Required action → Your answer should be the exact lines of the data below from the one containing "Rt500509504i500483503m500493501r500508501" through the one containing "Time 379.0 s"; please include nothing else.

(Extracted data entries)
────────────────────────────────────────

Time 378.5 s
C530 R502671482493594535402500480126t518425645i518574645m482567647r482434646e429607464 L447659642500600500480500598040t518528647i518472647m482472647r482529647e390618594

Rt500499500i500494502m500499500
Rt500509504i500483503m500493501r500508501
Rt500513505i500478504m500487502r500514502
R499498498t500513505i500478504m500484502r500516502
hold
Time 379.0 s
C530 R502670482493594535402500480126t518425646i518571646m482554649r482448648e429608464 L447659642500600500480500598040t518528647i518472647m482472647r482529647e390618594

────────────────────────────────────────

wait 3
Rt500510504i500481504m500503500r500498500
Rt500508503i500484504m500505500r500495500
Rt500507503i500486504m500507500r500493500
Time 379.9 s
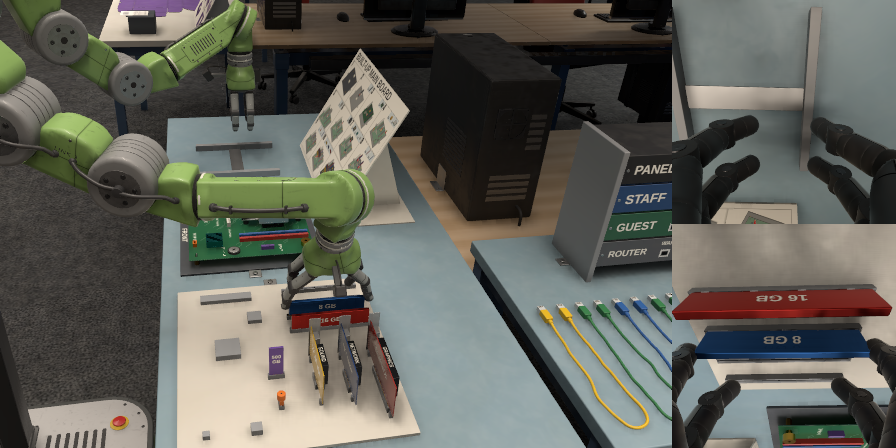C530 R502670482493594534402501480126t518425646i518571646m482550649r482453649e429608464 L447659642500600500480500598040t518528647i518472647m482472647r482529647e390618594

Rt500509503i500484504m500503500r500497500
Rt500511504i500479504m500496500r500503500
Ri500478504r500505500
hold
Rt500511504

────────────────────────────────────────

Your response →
Rt500509504i500483503m500493501r500508501
Rt500513505i500478504m500487502r500514502
R499498498t500513505i500478504m500484502r500516502
hold
Time 379.0 s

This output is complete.